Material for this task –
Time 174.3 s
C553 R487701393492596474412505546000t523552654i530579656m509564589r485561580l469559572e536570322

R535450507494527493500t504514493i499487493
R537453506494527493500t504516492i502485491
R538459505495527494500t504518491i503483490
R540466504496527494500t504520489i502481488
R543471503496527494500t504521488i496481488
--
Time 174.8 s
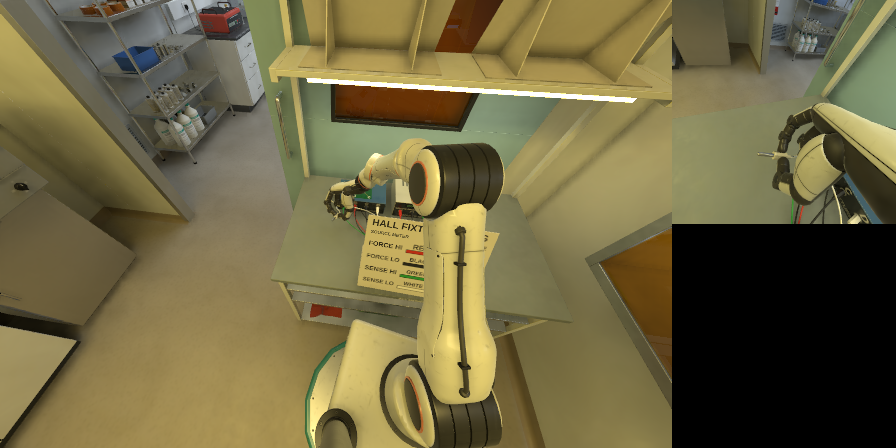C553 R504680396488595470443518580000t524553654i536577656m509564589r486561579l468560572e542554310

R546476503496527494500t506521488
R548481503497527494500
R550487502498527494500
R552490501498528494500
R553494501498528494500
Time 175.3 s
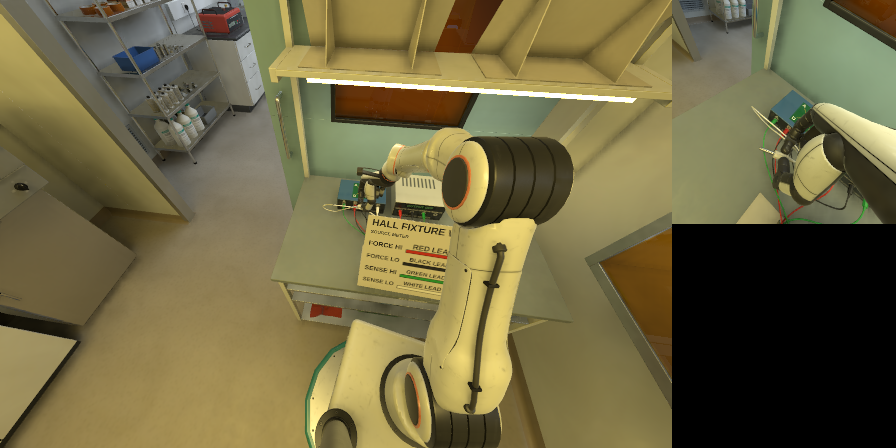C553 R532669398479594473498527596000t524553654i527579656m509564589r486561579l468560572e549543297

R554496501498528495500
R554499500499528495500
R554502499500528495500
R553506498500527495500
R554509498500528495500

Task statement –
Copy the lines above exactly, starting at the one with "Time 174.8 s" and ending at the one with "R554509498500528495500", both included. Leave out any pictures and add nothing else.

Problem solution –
Time 174.8 s
C553 R504680396488595470443518580000t524553654i536577656m509564589r486561579l468560572e542554310

R546476503496527494500t506521488
R548481503497527494500
R550487502498527494500
R552490501498528494500
R553494501498528494500
Time 175.3 s
C553 R532669398479594473498527596000t524553654i527579656m509564589r486561579l468560572e549543297

R554496501498528495500
R554499500499528495500
R554502499500528495500
R553506498500527495500
R554509498500528495500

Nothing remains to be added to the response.